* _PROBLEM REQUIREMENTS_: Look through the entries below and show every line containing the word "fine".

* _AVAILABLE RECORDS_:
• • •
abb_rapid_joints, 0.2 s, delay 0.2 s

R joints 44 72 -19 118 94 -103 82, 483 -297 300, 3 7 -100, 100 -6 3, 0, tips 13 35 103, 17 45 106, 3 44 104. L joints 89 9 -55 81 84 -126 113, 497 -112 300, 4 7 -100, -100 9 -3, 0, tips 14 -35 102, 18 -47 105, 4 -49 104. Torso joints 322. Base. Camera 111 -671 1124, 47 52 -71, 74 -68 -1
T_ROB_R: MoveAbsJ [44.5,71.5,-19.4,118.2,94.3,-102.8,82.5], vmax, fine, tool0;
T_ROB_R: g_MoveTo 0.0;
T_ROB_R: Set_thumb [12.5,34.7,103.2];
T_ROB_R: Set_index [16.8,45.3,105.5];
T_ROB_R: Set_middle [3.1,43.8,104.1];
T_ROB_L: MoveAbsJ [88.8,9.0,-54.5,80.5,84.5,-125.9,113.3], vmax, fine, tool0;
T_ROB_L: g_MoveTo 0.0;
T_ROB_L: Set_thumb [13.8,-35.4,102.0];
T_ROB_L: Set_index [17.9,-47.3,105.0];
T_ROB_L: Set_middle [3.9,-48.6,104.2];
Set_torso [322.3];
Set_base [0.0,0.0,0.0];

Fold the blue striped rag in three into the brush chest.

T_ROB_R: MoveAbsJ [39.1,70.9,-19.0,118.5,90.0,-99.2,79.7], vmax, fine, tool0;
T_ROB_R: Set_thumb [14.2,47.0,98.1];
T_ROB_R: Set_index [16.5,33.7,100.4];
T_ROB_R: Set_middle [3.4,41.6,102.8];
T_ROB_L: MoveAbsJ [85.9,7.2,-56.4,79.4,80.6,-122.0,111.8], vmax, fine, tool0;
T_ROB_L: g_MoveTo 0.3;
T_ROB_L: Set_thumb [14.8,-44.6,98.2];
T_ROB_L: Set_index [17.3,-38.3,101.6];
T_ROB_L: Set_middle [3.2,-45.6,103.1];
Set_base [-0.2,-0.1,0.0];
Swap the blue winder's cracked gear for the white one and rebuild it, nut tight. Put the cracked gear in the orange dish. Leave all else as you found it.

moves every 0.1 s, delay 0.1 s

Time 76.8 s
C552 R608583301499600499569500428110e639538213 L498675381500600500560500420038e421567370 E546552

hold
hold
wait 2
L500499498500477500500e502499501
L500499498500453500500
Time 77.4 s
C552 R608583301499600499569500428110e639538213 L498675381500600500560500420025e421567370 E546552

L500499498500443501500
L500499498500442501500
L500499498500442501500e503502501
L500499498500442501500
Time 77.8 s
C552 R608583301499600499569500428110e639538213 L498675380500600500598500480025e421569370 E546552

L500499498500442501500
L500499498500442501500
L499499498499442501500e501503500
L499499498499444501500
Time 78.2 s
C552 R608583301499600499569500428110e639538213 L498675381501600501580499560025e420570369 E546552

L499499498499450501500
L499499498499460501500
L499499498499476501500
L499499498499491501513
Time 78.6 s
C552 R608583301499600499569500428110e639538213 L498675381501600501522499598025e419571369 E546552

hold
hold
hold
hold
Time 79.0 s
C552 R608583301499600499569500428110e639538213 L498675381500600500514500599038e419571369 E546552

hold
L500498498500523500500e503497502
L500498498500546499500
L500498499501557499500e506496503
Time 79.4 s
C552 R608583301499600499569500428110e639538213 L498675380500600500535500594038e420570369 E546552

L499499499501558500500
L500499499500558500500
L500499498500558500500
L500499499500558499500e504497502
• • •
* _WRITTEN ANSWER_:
T_ROB_R: MoveAbsJ [44.5,71.5,-19.4,118.2,94.3,-102.8,82.5], vmax, fine, tool0;
T_ROB_L: MoveAbsJ [88.8,9.0,-54.5,80.5,84.5,-125.9,113.3], vmax, fine, tool0;
T_ROB_R: MoveAbsJ [39.1,70.9,-19.0,118.5,90.0,-99.2,79.7], vmax, fine, tool0;
T_ROB_L: MoveAbsJ [85.9,7.2,-56.4,79.4,80.6,-122.0,111.8], vmax, fine, tool0;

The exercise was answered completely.